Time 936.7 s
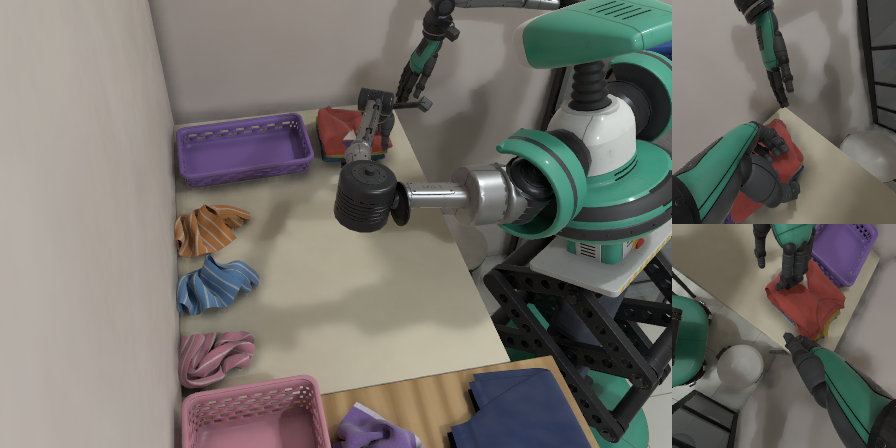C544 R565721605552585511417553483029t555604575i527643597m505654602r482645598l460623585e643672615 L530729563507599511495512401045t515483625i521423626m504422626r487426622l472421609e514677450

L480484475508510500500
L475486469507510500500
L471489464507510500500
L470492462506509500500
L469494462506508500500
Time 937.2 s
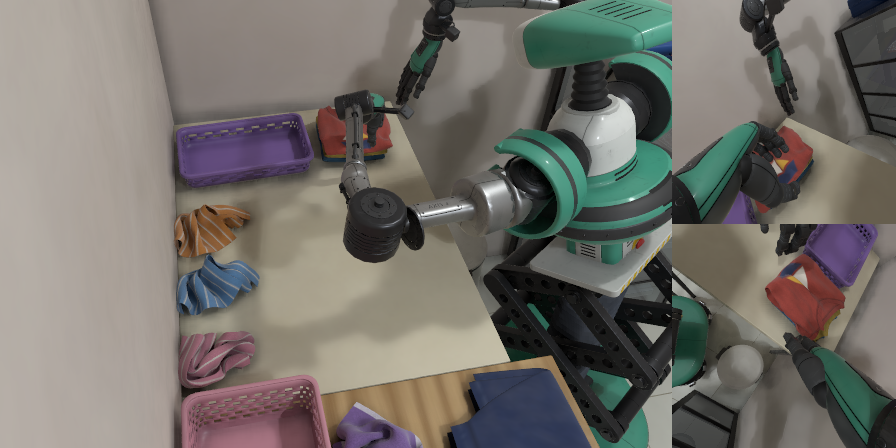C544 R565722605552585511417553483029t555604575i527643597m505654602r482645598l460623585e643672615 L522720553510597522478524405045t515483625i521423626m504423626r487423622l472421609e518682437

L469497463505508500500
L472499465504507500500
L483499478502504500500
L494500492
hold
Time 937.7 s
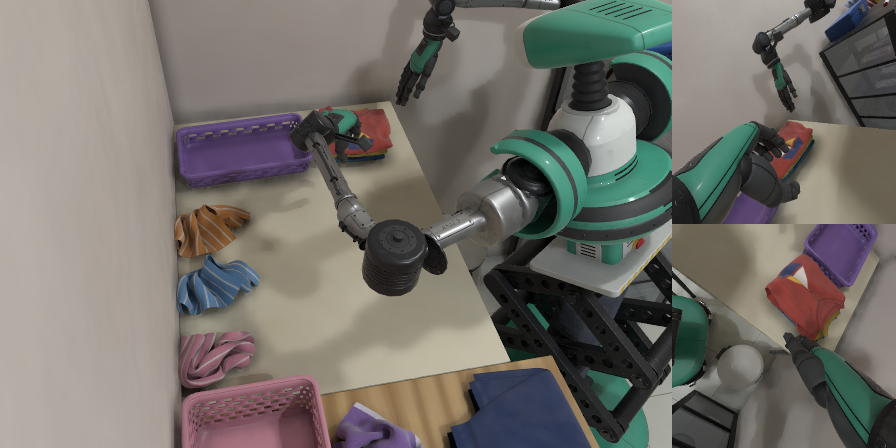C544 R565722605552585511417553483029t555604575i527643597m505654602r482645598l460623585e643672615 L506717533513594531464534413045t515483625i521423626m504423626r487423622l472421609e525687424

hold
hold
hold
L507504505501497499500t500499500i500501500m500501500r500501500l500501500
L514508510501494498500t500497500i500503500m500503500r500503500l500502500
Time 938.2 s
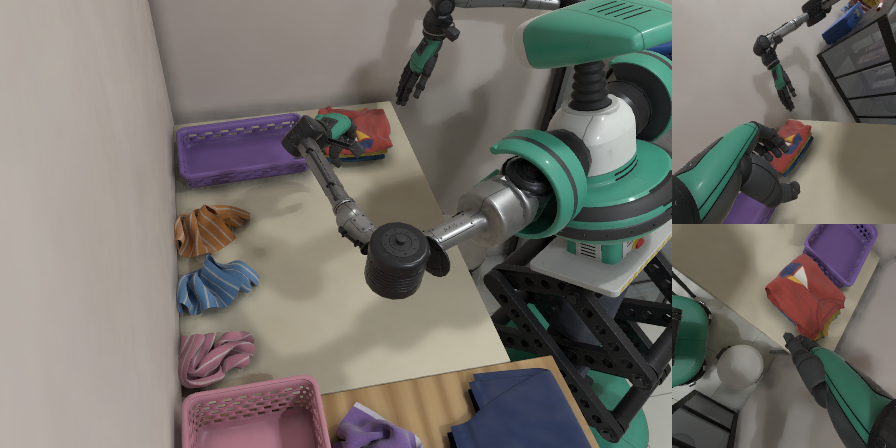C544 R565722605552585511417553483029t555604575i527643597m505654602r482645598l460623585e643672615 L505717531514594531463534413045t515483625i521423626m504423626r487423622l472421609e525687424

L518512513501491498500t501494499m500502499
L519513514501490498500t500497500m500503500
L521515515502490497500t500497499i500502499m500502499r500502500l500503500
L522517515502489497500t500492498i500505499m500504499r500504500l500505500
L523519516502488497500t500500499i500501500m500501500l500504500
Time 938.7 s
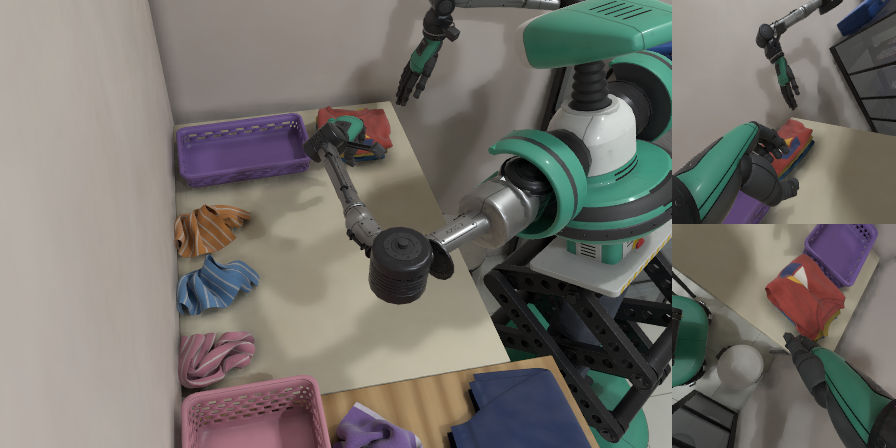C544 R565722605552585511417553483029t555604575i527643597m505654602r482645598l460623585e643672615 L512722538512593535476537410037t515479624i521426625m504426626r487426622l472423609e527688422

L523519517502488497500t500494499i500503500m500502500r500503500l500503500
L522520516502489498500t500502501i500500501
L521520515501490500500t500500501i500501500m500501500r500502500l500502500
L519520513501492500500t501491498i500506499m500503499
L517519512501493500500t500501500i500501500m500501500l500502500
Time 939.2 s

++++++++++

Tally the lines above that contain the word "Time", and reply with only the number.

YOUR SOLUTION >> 6